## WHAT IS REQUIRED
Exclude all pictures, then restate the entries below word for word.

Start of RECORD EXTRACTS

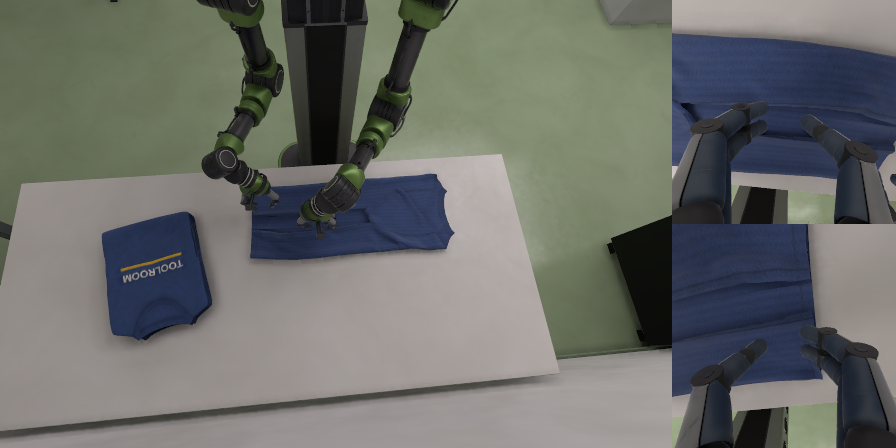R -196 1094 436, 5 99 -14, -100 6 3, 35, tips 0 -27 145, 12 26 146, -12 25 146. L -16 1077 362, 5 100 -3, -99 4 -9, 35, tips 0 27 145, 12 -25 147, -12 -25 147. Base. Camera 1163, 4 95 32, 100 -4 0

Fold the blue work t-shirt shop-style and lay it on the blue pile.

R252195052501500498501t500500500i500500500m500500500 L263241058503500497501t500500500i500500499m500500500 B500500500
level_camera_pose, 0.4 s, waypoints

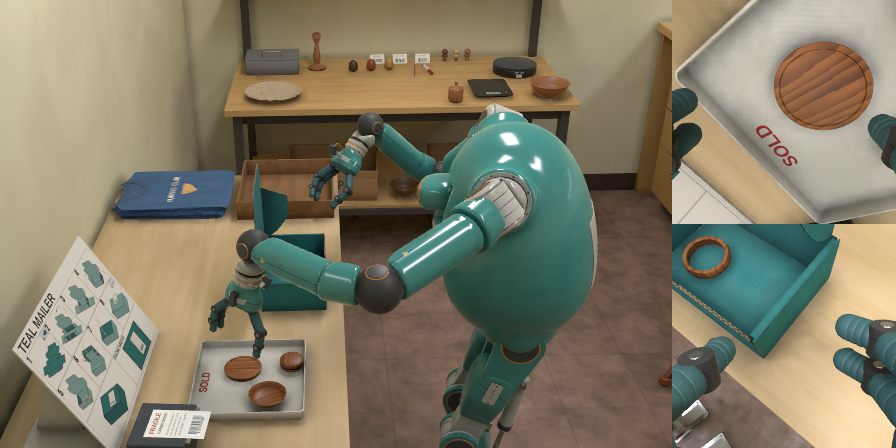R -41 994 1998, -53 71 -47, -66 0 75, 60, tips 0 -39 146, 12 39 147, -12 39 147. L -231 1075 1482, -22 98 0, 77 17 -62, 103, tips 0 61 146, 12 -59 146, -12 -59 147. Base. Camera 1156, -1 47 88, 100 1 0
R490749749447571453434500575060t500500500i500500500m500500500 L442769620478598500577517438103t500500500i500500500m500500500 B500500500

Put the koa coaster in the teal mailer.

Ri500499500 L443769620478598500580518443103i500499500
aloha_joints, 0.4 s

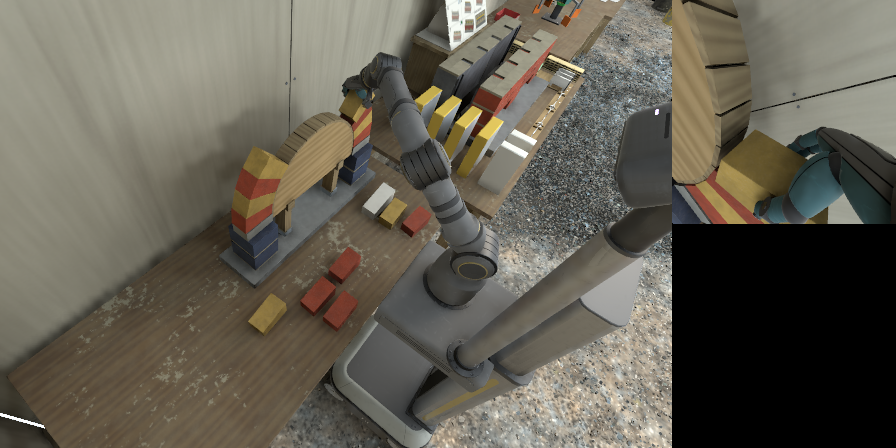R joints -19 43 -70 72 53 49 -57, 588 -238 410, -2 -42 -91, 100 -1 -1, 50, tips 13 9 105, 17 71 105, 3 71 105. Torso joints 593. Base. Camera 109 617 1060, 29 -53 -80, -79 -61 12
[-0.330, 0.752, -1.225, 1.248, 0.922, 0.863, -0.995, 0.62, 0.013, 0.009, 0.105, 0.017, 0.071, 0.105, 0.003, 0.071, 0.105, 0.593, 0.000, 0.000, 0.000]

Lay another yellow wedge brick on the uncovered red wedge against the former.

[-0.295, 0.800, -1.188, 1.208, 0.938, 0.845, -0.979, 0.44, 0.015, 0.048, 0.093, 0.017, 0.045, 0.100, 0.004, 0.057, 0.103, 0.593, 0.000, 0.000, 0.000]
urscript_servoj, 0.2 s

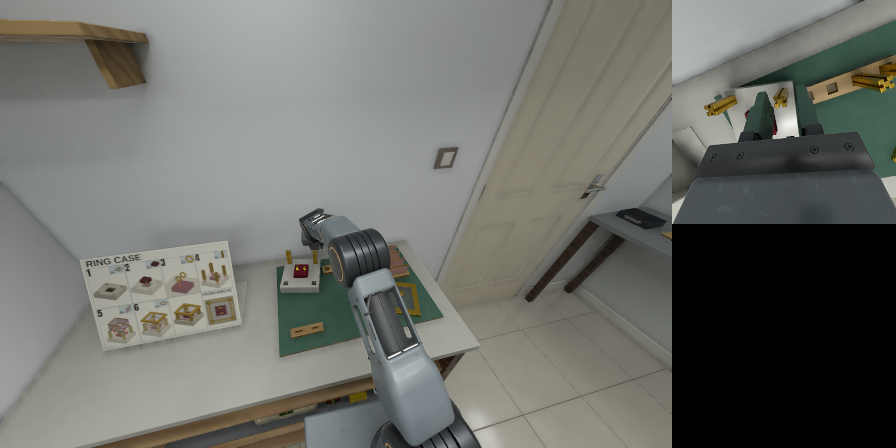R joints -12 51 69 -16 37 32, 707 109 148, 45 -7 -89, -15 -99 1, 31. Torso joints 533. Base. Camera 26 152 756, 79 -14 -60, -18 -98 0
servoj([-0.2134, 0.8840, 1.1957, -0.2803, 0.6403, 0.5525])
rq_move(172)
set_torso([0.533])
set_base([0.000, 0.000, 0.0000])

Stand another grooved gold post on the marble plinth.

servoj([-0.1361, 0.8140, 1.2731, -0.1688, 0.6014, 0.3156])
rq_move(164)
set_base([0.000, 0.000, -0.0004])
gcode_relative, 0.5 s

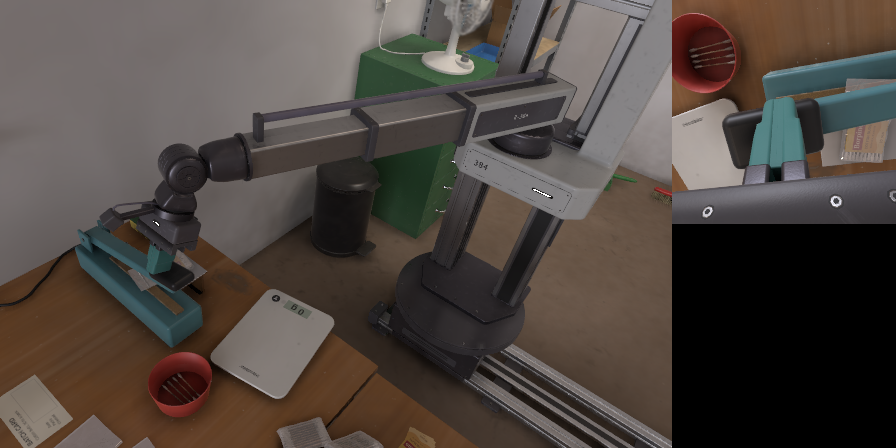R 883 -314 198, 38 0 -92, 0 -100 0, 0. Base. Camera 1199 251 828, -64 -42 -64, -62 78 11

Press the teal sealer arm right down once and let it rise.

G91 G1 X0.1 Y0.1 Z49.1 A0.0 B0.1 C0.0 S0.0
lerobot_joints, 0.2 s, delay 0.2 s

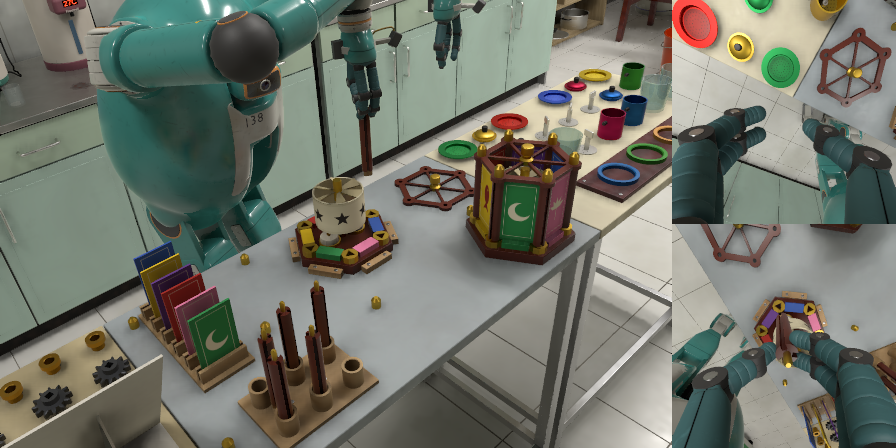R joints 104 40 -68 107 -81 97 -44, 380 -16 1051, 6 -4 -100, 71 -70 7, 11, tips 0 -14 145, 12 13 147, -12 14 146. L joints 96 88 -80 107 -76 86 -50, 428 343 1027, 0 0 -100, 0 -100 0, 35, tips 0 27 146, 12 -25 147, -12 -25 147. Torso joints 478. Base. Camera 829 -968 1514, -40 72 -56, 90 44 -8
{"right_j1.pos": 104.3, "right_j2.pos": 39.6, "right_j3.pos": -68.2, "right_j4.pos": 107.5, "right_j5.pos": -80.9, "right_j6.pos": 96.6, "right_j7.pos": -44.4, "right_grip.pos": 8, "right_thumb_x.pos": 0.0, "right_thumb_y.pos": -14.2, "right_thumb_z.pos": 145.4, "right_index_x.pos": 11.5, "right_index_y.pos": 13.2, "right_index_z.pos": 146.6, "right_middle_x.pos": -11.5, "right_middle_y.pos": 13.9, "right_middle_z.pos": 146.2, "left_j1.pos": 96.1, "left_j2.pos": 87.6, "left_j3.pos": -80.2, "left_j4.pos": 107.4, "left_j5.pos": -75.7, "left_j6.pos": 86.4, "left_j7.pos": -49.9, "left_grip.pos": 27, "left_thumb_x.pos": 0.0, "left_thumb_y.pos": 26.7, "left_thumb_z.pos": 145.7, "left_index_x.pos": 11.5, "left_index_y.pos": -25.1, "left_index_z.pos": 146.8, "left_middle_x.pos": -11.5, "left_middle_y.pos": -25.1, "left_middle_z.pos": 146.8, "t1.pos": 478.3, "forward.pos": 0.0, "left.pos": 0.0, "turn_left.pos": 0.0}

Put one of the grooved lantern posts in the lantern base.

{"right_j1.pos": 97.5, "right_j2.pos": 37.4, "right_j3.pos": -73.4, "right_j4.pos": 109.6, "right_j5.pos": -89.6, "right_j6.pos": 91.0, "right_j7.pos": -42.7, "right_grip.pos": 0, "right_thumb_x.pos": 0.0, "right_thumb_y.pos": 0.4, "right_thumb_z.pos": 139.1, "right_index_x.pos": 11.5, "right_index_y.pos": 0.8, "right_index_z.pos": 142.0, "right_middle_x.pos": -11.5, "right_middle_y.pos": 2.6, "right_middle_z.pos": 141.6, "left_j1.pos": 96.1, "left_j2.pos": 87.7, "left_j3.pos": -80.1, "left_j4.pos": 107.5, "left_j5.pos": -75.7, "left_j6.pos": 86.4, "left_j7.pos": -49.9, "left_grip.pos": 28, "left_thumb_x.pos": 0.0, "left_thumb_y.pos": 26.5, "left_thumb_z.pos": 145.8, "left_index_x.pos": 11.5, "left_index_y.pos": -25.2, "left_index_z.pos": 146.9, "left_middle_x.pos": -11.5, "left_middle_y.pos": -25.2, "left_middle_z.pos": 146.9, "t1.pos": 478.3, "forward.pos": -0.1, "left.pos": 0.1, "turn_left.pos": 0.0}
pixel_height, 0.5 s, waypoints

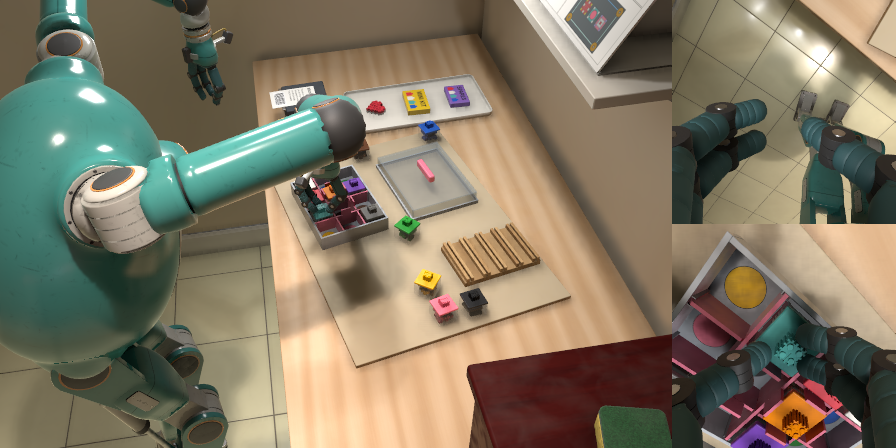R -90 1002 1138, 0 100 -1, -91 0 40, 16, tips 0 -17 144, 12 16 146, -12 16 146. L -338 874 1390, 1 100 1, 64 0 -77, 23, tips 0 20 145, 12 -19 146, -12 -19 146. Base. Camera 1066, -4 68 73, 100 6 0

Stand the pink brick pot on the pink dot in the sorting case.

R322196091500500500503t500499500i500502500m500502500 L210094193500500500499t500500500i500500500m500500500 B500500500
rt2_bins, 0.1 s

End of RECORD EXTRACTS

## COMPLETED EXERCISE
R -196 1094 436, 5 99 -14, -100 6 3, 35, tips 0 -27 145, 12 26 146, -12 25 146. L -16 1077 362, 5 100 -3, -99 4 -9, 35, tips 0 27 145, 12 -25 147, -12 -25 147. Base. Camera 1163, 4 95 32, 100 -4 0

Fold the blue work t-shirt shop-style and lay it on the blue pile.

R252195052501500498501t500500500i500500500m500500500 L263241058503500497501t500500500i500500499m500500500 B500500500
level_camera_pose, 0.4 s, waypoints

R -41 994 1998, -53 71 -47, -66 0 75, 60, tips 0 -39 146, 12 39 147, -12 39 147. L -231 1075 1482, -22 98 0, 77 17 -62, 103, tips 0 61 146, 12 -59 146, -12 -59 147. Base. Camera 1156, -1 47 88, 100 1 0
R490749749447571453434500575060t500500500i500500500m500500500 L442769620478598500577517438103t500500500i500500500m500500500 B500500500

Put the koa coaster in the teal mailer.

Ri500499500 L443769620478598500580518443103i500499500
aloha_joints, 0.4 s

R joints -19 43 -70 72 53 49 -57, 588 -238 410, -2 -42 -91, 100 -1 -1, 50, tips 13 9 105, 17 71 105, 3 71 105. Torso joints 593. Base. Camera 109 617 1060, 29 -53 -80, -79 -61 12
[-0.330, 0.752, -1.225, 1.248, 0.922, 0.863, -0.995, 0.62, 0.013, 0.009, 0.105, 0.017, 0.071, 0.105, 0.003, 0.071, 0.105, 0.593, 0.000, 0.000, 0.000]

Lay another yellow wedge brick on the uncovered red wedge against the former.

[-0.295, 0.800, -1.188, 1.208, 0.938, 0.845, -0.979, 0.44, 0.015, 0.048, 0.093, 0.017, 0.045, 0.100, 0.004, 0.057, 0.103, 0.593, 0.000, 0.000, 0.000]
urscript_servoj, 0.2 s

R joints -12 51 69 -16 37 32, 707 109 148, 45 -7 -89, -15 -99 1, 31. Torso joints 533. Base. Camera 26 152 756, 79 -14 -60, -18 -98 0
servoj([-0.2134, 0.8840, 1.1957, -0.2803, 0.6403, 0.5525])
rq_move(172)
set_torso([0.533])
set_base([0.000, 0.000, 0.0000])

Stand another grooved gold post on the marble plinth.

servoj([-0.1361, 0.8140, 1.2731, -0.1688, 0.6014, 0.3156])
rq_move(164)
set_base([0.000, 0.000, -0.0004])
gcode_relative, 0.5 s

R 883 -314 198, 38 0 -92, 0 -100 0, 0. Base. Camera 1199 251 828, -64 -42 -64, -62 78 11

Press the teal sealer arm right down once and let it rise.

G91 G1 X0.1 Y0.1 Z49.1 A0.0 B0.1 C0.0 S0.0
lerobot_joints, 0.2 s, delay 0.2 s

R joints 104 40 -68 107 -81 97 -44, 380 -16 1051, 6 -4 -100, 71 -70 7, 11, tips 0 -14 145, 12 13 147, -12 14 146. L joints 96 88 -80 107 -76 86 -50, 428 343 1027, 0 0 -100, 0 -100 0, 35, tips 0 27 146, 12 -25 147, -12 -25 147. Torso joints 478. Base. Camera 829 -968 1514, -40 72 -56, 90 44 -8
{"right_j1.pos": 104.3, "right_j2.pos": 39.6, "right_j3.pos": -68.2, "right_j4.pos": 107.5, "right_j5.pos": -80.9, "right_j6.pos": 96.6, "right_j7.pos": -44.4, "right_grip.pos": 8, "right_thumb_x.pos": 0.0, "right_thumb_y.pos": -14.2, "right_thumb_z.pos": 145.4, "right_index_x.pos": 11.5, "right_index_y.pos": 13.2, "right_index_z.pos": 146.6, "right_middle_x.pos": -11.5, "right_middle_y.pos": 13.9, "right_middle_z.pos": 146.2, "left_j1.pos": 96.1, "left_j2.pos": 87.6, "left_j3.pos": -80.2, "left_j4.pos": 107.4, "left_j5.pos": -75.7, "left_j6.pos": 86.4, "left_j7.pos": -49.9, "left_grip.pos": 27, "left_thumb_x.pos": 0.0, "left_thumb_y.pos": 26.7, "left_thumb_z.pos": 145.7, "left_index_x.pos": 11.5, "left_index_y.pos": -25.1, "left_index_z.pos": 146.8, "left_middle_x.pos": -11.5, "left_middle_y.pos": -25.1, "left_middle_z.pos": 146.8, "t1.pos": 478.3, "forward.pos": 0.0, "left.pos": 0.0, "turn_left.pos": 0.0}

Put one of the grooved lantern posts in the lantern base.

{"right_j1.pos": 97.5, "right_j2.pos": 37.4, "right_j3.pos": -73.4, "right_j4.pos": 109.6, "right_j5.pos": -89.6, "right_j6.pos": 91.0, "right_j7.pos": -42.7, "right_grip.pos": 0, "right_thumb_x.pos": 0.0, "right_thumb_y.pos": 0.4, "right_thumb_z.pos": 139.1, "right_index_x.pos": 11.5, "right_index_y.pos": 0.8, "right_index_z.pos": 142.0, "right_middle_x.pos": -11.5, "right_middle_y.pos": 2.6, "right_middle_z.pos": 141.6, "left_j1.pos": 96.1, "left_j2.pos": 87.7, "left_j3.pos": -80.1, "left_j4.pos": 107.5, "left_j5.pos": -75.7, "left_j6.pos": 86.4, "left_j7.pos": -49.9, "left_grip.pos": 28, "left_thumb_x.pos": 0.0, "left_thumb_y.pos": 26.5, "left_thumb_z.pos": 145.8, "left_index_x.pos": 11.5, "left_index_y.pos": -25.2, "left_index_z.pos": 146.9, "left_middle_x.pos": -11.5, "left_middle_y.pos": -25.2, "left_middle_z.pos": 146.9, "t1.pos": 478.3, "forward.pos": -0.1, "left.pos": 0.1, "turn_left.pos": 0.0}
pixel_height, 0.5 s, waypoints

R -90 1002 1138, 0 100 -1, -91 0 40, 16, tips 0 -17 144, 12 16 146, -12 16 146. L -338 874 1390, 1 100 1, 64 0 -77, 23, tips 0 20 145, 12 -19 146, -12 -19 146. Base. Camera 1066, -4 68 73, 100 6 0

Stand the pink brick pot on the pink dot in the sorting case.

R322196091500500500503t500499500i500502500m500502500 L210094193500500500499t500500500i500500500m500500500 B500500500
rt2_bins, 0.1 s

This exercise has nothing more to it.